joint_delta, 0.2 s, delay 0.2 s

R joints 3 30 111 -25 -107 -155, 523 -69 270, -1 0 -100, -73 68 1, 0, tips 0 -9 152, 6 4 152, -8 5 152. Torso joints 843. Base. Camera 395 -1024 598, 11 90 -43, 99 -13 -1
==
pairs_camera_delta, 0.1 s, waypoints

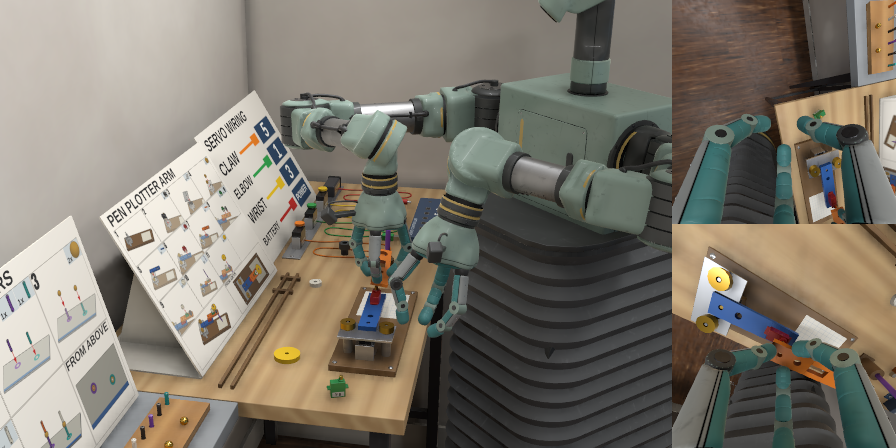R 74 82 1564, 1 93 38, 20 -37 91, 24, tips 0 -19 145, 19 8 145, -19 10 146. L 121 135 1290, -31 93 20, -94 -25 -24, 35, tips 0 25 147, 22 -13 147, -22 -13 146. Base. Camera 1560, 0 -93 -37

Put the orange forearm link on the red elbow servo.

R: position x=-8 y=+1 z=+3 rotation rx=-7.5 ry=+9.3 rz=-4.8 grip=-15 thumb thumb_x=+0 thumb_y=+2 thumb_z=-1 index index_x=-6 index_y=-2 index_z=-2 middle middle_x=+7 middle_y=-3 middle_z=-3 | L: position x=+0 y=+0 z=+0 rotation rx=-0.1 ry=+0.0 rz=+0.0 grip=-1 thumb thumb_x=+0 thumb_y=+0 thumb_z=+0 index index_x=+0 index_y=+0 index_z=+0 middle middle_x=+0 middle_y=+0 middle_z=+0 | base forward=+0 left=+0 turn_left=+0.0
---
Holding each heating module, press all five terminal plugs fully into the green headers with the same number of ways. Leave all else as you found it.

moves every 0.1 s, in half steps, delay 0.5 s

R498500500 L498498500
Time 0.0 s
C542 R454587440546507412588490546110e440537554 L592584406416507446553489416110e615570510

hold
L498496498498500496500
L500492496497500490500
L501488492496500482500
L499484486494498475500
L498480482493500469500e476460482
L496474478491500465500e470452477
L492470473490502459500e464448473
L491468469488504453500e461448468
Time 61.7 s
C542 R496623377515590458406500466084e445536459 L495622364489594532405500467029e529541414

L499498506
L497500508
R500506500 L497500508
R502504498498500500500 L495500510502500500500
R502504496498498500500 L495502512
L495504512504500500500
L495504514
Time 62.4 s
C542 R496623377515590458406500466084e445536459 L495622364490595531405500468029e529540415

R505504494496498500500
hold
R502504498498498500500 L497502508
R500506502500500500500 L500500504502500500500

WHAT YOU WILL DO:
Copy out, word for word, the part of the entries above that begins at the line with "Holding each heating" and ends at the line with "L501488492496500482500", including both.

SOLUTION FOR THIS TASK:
Holding each heating module, press all five terminal plugs fully into the green headers with the same number of ways. Leave all else as you found it.

moves every 0.1 s, in half steps, delay 0.5 s

R498500500 L498498500
Time 0.0 s
C542 R454587440546507412588490546110e440537554 L592584406416507446553489416110e615570510

hold
L498496498498500496500
L500492496497500490500
L501488492496500482500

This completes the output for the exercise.